Other then that it looks ok to me. I know Roman is working on related
code, so I CC'ed him on this.
thanks
-john
john stultz writes:
> > + if (time_adjust_step)
> > /* Reduce by this step the amount of time left */
> > time_adjust -= time_adjust_step;
>
> Does the if statement really buy you anything here?
Well, just avoiding dirtying a cache line in the common case where
time_adjust and time_adjust_step are zero, that's all. It's a very
minor thing.

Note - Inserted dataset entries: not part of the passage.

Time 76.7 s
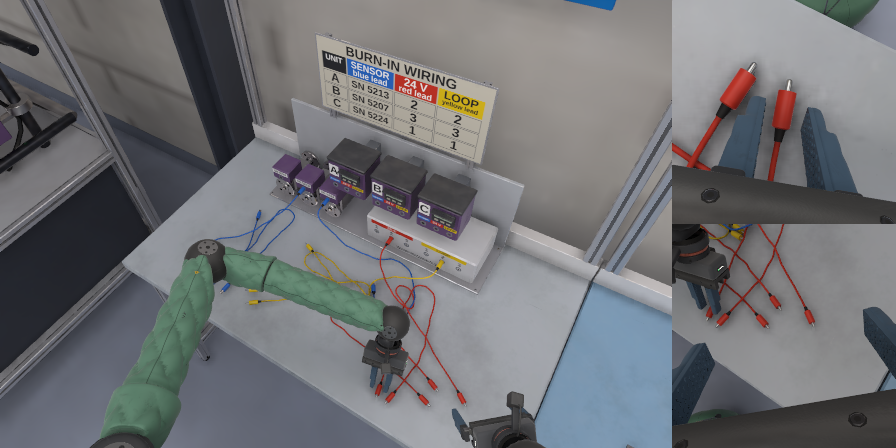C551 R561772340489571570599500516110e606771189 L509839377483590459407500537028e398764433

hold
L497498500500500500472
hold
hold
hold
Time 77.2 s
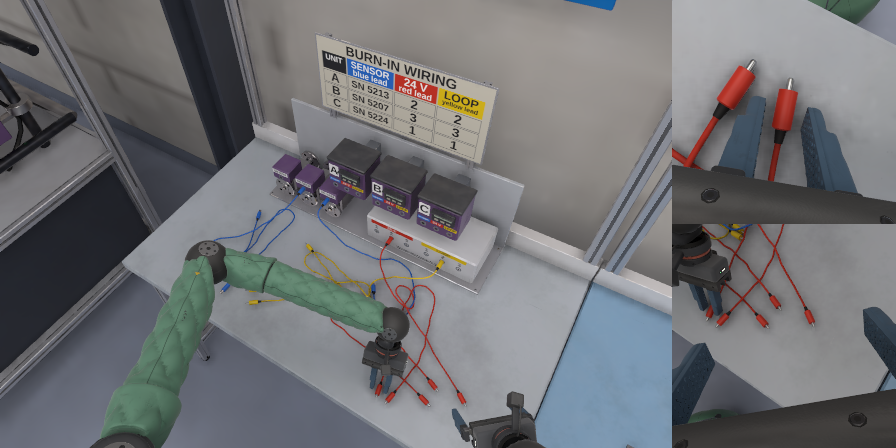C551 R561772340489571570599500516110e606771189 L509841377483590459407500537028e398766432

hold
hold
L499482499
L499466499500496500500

In fact if time_adjust is zero we could avoid the
procedure call, the subtraction and the multiplication by 1000, like
this:
delta_nsec = tick_nsec;
if (time_adjust) {
time_adjust_step = adjtime_adjustment();
/* Reduce by this step the amount of time left */
time_adjust -= time_adjust_step;
delta_nsec += time_adjust_step * 1000;
}
> > +u64 current_tick_length(void)
> > +{
> > + long delta_nsec;
> > +
> > + delta_nsec = tick_nsec + adjtime_adjustment() * 1000;
> > + return ((u64) delta_nsec << (SHIFT_SCALE - 10)) + time_adj;
> > +}
>
> You've got time_adj here, but you're not using what's been accumulated
> in time_phase, is that really ok?
Yes.
What's been accumulated in time_phase is always less than a
nanosecond's worth. I took the approach of delivering the full
precision of time_adj to the arch code (i.e. including the 12 bits to
the right of the binary point), rather than truncating it to whole
nanoseconds and then having to vary it by +/- 1 nanosecond each tick.

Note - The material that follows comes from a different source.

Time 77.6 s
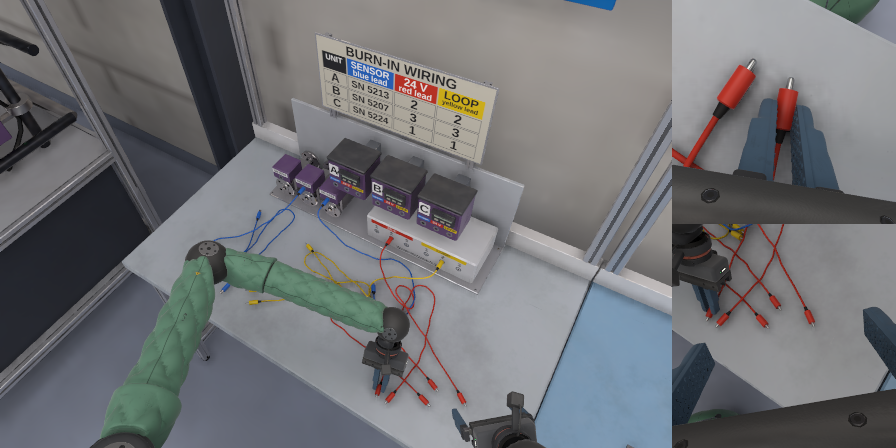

Basically time_phase is just accumulating the fraction of a nanosecond
that we haven't been able to add onto xtime yet. The effect of that
is that some ticks are 1 nanosecond longer or shorter than others,
depending on the fractional part of time_adj. I set the factor and
offset that I use in the lockless gettimeofday to take into account
the whole time_adj value, including the fractional part. That way I
don't have to change the factor and offset every tick, but only when
time_adj changes (or when the adjtime adjustment changes, of course).
The possible +/- 1 nanosecond difference is smaller than the
resolution of the timebase register, and way smaller than the time it
takes to do a gettimeofday and compare it with xtime, so it can be
ignored.
Paul.
On Fri, 2006-02-17 at 11:43 +1100, Paul Mackerras wrote:
> john stultz writes:
>
> > > + if (time_adjust_step)
> > > /* Reduce by this step the amount of time left */
> > > time_adjust -= time_adjust_step;
> >
> > Does the if statement really buy you anything here?
>
> Well, just avoiding dirtying a cache line in the common case where
> time_adjust and time_adjust_step are zero, that's all. It's a very
> minor thing. In fact if time_adjust is zero we could avoid the
> procedure call, the subtraction and the multiplication by 1000, like
> this:
>
> delta_nsec = tick_nsec;
> if (time_adjust) {
> time_adjust_step = adjtime_adjustment();
> /* Reduce by this step the amount of time left */
> time_adjust -= time_adjust_step;
> delta_nsec += time_adjust_step * 1000;
> }
Yea, I was thinking if you weren't going to do it for the mult, why
bother on the subtract. Either way, I'm not too picky, it should just be
consistent.
> > > +u64 current_tick_length(void)
> > > +{
> > > + long delta_nsec;
> > > +
> > > + delta_nsec = tick_nsec + adjtime_adjustment() * 1000;
> > > + return ((u64) delta_nsec << (SHIFT_SCALE - 10)) + time_adj;
> > > +}
> >
> > You've got time_adj here, but you're not using what's been accumulated
> > in time_phase, is that really ok?
>
> Yes.
>
> What's been accumulated in time_phase is always less than a
> nanosecond's worth. I took the approach of delivering the full
> precision of time_adj to the arch code (i.e. including the 12 bits to
> the right of the binary point), rather than truncating it to whole
> nanoseconds and then having to vary it by +/- 1 nanosecond each tick.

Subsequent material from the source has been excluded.